Nápoles y Ramón



Ramón Gómez de la Serna (Madrid, 1888­-Buenos Aires, 1963) viajó a Nápoles en tres ocasiones. La primera, acompañado de Carmen de Burgos, en 1909; la segunda, durante la Primera Guerra Mundial; y la última en 1926, con la idea frustrada de quedarse allí a vivir: “Ya es la tercera vez que lo visito, pero ahora pienso establecerme allí para siempre. Me atrae la grandeza de su multisecular optimismo”.

Esta frase, extraída de Automoribundia (1948), está acompañada también de otras acerca de esa urbe: “Si hay un sitio electivo para vivir hasta morir, y morir bien, es Nápoles, la ciudad indecible, impresionante, con sabor a esa persistencia que sólo tiene la inmortalidad.

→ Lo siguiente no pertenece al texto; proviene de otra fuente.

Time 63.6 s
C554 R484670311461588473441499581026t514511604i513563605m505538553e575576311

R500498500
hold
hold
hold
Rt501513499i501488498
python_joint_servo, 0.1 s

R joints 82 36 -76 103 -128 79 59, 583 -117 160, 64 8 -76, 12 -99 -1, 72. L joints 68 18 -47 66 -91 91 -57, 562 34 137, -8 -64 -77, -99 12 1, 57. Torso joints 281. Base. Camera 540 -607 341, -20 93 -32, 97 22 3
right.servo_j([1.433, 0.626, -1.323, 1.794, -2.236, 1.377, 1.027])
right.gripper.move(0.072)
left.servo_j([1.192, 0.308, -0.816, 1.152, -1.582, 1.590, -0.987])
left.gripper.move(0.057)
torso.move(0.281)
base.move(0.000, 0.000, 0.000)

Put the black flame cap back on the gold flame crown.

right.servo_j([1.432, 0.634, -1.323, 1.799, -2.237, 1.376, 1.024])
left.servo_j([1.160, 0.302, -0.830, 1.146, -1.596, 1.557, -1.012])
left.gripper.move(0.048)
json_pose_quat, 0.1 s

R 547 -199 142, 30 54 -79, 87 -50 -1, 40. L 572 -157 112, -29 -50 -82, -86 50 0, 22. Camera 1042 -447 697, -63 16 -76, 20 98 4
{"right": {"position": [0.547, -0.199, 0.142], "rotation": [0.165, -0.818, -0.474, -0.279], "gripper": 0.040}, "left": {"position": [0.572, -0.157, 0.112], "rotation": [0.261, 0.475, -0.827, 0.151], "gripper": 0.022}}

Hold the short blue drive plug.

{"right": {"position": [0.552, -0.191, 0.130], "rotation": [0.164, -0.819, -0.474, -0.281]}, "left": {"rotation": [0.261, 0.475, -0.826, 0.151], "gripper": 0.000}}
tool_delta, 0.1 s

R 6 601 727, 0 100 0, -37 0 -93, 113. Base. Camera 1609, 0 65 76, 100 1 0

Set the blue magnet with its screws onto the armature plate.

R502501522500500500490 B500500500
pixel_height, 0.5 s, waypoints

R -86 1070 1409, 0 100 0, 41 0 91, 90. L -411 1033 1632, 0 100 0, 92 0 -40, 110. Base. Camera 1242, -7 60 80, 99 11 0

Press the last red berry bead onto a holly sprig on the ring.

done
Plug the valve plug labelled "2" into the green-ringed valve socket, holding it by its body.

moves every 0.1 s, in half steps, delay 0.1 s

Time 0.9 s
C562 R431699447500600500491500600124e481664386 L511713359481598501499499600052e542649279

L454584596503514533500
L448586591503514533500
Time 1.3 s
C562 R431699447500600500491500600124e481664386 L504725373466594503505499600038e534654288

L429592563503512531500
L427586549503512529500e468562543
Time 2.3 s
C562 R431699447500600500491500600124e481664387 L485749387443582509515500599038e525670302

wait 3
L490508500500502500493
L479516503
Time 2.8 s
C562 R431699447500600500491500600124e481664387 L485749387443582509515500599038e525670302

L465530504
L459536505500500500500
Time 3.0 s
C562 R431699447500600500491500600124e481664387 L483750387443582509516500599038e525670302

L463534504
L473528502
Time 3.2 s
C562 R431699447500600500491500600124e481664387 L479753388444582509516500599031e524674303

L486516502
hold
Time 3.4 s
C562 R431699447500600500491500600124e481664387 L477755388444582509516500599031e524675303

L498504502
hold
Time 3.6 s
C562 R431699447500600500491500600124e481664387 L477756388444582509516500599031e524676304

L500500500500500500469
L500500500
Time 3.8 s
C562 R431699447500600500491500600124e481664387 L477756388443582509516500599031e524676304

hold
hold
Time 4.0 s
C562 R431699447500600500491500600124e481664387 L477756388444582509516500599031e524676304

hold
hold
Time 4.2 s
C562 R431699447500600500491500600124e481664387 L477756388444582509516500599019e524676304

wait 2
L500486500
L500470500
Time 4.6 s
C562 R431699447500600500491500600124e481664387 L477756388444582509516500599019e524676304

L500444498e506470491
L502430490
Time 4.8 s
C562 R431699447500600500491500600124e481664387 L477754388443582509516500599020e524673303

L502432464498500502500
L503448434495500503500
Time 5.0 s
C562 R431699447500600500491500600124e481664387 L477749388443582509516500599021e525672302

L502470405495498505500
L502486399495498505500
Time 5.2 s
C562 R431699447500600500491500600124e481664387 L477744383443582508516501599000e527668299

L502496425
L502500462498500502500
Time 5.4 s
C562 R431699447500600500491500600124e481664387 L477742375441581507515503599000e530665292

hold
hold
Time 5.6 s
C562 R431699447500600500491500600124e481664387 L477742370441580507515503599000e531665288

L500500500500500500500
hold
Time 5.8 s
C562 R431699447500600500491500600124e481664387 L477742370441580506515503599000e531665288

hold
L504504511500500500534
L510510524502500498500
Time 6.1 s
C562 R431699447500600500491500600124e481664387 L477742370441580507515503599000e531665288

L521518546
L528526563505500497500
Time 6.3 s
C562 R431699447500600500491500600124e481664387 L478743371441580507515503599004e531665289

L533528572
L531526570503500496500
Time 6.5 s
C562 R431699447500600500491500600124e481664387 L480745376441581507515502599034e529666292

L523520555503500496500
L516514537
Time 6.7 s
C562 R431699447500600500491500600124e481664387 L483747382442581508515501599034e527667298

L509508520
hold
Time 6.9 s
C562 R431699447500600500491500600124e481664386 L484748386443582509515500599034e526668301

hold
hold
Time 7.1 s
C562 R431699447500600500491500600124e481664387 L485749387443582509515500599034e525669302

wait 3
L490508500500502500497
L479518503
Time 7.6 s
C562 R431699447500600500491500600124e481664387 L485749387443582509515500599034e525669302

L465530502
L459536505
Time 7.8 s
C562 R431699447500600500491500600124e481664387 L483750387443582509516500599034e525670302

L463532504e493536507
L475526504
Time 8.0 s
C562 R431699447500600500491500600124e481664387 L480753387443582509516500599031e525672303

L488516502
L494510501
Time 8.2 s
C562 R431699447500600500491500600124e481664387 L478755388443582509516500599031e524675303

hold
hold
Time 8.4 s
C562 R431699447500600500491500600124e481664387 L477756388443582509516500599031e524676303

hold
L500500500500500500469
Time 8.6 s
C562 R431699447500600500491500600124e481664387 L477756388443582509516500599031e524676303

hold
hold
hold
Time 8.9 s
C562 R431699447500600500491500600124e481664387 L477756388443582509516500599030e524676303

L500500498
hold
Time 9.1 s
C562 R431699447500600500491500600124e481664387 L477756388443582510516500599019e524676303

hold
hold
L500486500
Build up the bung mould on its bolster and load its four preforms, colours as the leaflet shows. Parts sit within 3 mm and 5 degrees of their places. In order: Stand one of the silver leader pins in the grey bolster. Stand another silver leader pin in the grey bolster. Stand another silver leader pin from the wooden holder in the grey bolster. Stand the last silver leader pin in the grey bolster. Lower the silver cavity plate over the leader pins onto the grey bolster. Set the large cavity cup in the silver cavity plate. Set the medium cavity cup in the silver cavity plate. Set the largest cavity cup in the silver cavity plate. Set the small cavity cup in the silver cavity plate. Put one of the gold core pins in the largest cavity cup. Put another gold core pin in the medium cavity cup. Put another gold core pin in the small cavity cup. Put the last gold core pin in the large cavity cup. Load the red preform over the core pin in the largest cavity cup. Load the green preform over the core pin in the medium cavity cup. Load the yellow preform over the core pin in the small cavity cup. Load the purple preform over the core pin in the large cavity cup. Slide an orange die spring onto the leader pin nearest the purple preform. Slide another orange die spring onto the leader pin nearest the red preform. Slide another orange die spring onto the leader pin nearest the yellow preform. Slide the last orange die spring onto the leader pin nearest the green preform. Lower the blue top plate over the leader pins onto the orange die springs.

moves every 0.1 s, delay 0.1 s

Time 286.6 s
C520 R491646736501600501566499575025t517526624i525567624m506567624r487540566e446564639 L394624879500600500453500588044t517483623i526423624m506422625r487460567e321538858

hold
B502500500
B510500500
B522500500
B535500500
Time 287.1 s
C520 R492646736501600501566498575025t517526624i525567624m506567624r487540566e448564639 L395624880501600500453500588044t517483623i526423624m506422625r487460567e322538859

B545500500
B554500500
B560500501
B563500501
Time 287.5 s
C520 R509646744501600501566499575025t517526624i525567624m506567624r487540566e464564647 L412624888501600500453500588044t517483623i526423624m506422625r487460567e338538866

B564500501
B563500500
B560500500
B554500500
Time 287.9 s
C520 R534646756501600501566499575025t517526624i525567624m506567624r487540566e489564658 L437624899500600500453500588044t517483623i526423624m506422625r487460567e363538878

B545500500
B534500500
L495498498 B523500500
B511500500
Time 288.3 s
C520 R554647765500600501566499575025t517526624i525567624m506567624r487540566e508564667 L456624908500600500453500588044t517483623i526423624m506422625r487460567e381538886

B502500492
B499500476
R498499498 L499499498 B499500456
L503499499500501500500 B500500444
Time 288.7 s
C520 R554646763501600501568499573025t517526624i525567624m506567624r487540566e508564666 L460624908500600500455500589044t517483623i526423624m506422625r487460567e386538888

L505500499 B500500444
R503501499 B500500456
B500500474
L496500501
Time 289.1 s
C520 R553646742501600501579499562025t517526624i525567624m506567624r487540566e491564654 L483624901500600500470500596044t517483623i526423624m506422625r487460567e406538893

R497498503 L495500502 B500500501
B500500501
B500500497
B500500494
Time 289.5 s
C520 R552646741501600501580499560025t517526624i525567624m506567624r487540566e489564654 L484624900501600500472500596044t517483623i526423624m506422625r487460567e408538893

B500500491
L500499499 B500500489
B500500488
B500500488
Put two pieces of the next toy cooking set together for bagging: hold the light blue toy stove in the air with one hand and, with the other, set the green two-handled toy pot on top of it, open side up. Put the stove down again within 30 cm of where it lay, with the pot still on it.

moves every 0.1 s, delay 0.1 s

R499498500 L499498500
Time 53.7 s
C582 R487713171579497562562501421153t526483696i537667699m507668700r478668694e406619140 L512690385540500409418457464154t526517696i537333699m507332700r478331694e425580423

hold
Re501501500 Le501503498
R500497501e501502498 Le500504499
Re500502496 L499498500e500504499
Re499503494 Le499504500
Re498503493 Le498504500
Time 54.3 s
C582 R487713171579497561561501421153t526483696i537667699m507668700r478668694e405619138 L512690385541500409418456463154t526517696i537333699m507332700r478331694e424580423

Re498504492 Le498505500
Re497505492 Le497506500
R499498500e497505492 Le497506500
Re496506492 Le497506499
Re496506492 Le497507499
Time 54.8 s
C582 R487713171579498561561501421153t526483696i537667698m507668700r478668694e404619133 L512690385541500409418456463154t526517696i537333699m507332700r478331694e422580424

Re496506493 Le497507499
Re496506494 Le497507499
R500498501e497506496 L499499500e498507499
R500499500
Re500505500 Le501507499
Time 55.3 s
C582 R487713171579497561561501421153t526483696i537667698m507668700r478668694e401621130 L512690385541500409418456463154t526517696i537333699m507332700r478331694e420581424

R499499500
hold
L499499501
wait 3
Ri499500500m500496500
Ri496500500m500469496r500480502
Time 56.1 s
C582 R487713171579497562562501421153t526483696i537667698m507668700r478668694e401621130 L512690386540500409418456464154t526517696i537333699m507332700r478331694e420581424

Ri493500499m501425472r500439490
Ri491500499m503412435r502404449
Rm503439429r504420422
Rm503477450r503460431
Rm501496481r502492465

La vida allí se siente como un atardecer imperecedero, no como cosa que pasa, sino como coquetería de lo eterno”. Y añade: “Sin embargo, en ese Nápoles hermoso, paradisíaco y cadavérico, encontré su abrumadora parte trágica, llena de funerarias, con su aglomeración de gentes, con su perol de macarrones en medio de la calle esperando la noche, con su lucha atroz por la vida, con sus gatos lamiendo en los restaurants los platos del que está comiendo hasta dejarlos limpios como un lavador mecánico, con su estar llenas las tiendas de familias que las han tomado por viviendas, lo que hace ver el nacer y el morir al pasar por la calle”.

La primera incursión literaria en Nápoles por parte de Ramón fue en el relato El hombre de la galería (1926), incluido en su libro El dueño del átomo (1928). Se trata de una narración ambientada en la Galería Umberto I de esa ciudad, un centro comercial clasicista del siglo XIX.

Ya en 1928, publica La mujer de ámbar, una novela folletinesca y confesional, cuya trama se desarrolla íntegramente en Nápoles. Sigue la línea de su primera novela, La viuda blanca y negra (1921), localizada en Madrid y París. El protagonista, Lorenzo, un joven español trasunto del autor, encuentra a Lucía, la napolitana que da título a la obra. Se podría decir que el tercer personaje principal es el Vesubio, el volcán que se levanta junto a la bahía.

En la introducción a la tercera edición de la novela, en 1943, Ramón nos dice: “Éste es un Nápoles apurado en la lontananza y hay corales cuando debe haber corales y hay amor en el viejo camino de Virgilio cuando la sirena partenopea revela al protagonista las antiguas primaveras que están unidas allí como en ningún sitio a las nuevas primaveras”. Y también: “Quise evocar al inolvidable y eternal Nápoles, que a veces toma apariencias de mortal y entra en ruina sólo para exaltar más su supervivencia, su encanto imperecedero, su voluptuosidad inagotable, que estruja el corazón con un goce melancólico y ardiente, con un supremo algo que no es su gozo azulino, ni sus grutas transparentes, ni su volcán donjuanesco, ni su Pompeya que ríe y vive en idilio perpetuo en medio de su derrumbamiento, sino algo tan particular y tan suyo, que hace vivir en la escondida trattoria el averno y el cielo, lo angélico y lo humano, lo de antes y lo que vendrá después, más el más desgarrador no querer morir que he conocido”.

Cien años después de la experiencia napolitana de Ramón, desafiando la cultura del dato actualizado, de las rutas galvanizadas de superficialidad comercial y de la prisa por consumir lugares imprescindibles que son lugares comunes, podemos extraer de entre la narrativa de La mujer de ámbar sus segmentos descriptivos, y sacarnos de la manga una guía de viaje perpetua por la ciudad más extrema: considerada por algunos de belleza insuperable y por otros la cumbre de la suciedad y el delito.